Aries Everyone needs to believe in something. You, for instance, believe in a omnipotent man who lives in the sky, and that you'll have another beer.
Taurus It turns out only one in every 200 Americans hates your guts. As you'll soon see, though, that's still quite a mob.
Gemini You'll never smile again after the tragic loss of your lower jaw and lips.
Cancer Mars' position in your sign indicates that only hard work and dedication can help you reach your goals. But don't worry: Mars will move by next week.
Leo You've never been a big fan of being hosed down, but next week's non-stop barrage of hosings will give you a chance to change your mind.
Virgo You will finally develop soft, shiny, touchable hair, just moments before getting hit by a bus--which at first might seem unrelated.
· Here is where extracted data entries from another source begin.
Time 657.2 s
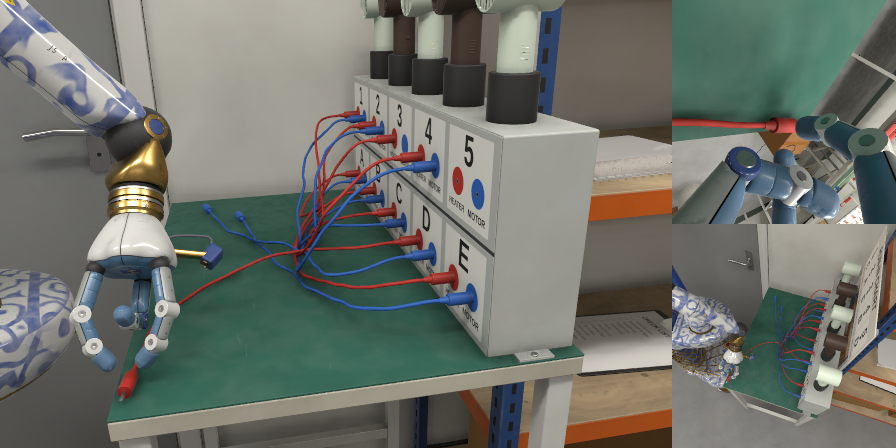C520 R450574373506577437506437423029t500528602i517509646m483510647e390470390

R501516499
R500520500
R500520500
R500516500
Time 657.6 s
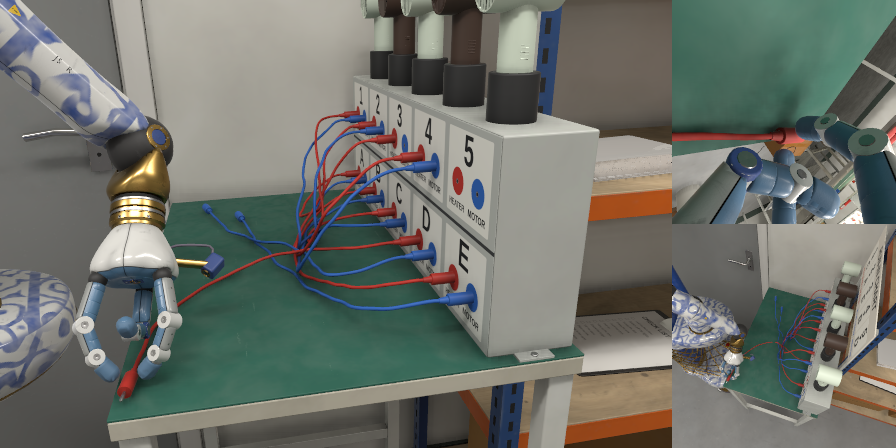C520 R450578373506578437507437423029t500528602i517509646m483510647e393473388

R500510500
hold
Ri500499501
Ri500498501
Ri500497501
Libra Take a little time this week to think of those closest to you and the possibility that they're the ones behind the assassination attempts.
Scorpio Sometimes, you just want to go someplace where nobody knows who you are. Luckily, this is easily accomplished by leaving your house.
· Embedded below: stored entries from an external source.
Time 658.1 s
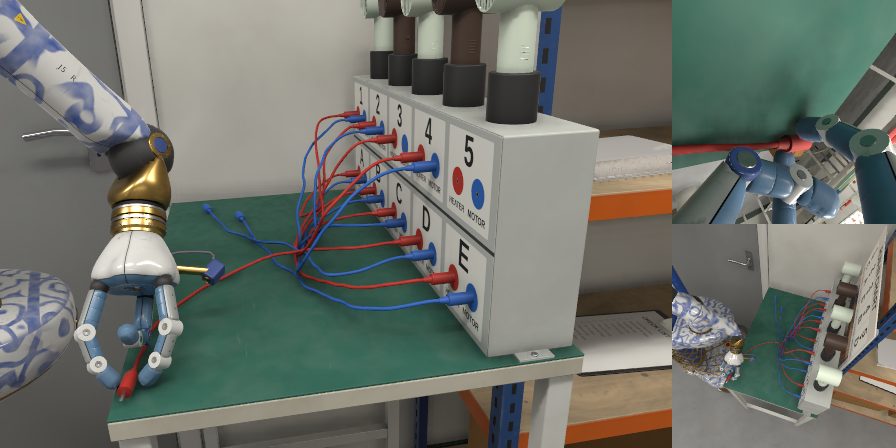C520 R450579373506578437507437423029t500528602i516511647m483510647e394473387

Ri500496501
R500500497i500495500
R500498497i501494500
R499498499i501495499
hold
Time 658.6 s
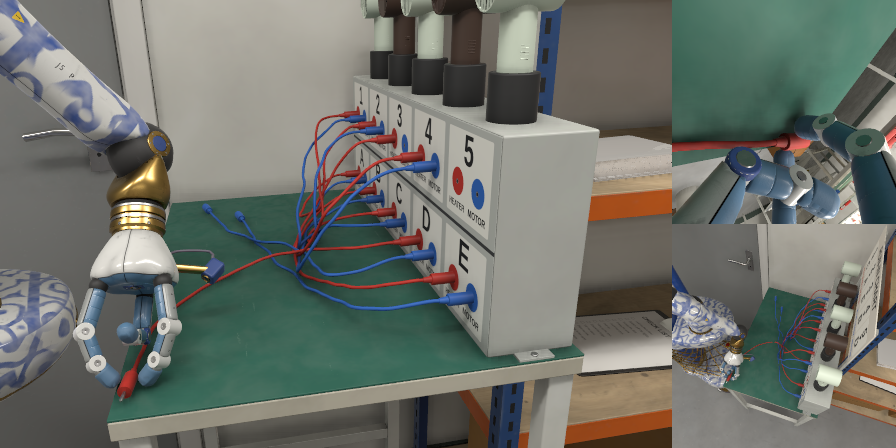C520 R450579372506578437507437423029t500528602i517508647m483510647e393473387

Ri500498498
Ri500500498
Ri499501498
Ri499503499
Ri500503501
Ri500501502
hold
Sagittarius The juxtaposition of sexual imagery and Catholic iconography has been done to death, but, hey, it's your personals ad.
Capricorn You'll make it obvious whether you value quantity or quality when you live to the age of 113.
Aquarius You will soon seek in death the peace and tranquility that has eluded you in life. Unfortunately, nobody told you about Six Flags Over Heaven.
Pisces Long-established patterns of behavior will not magically change for you this week.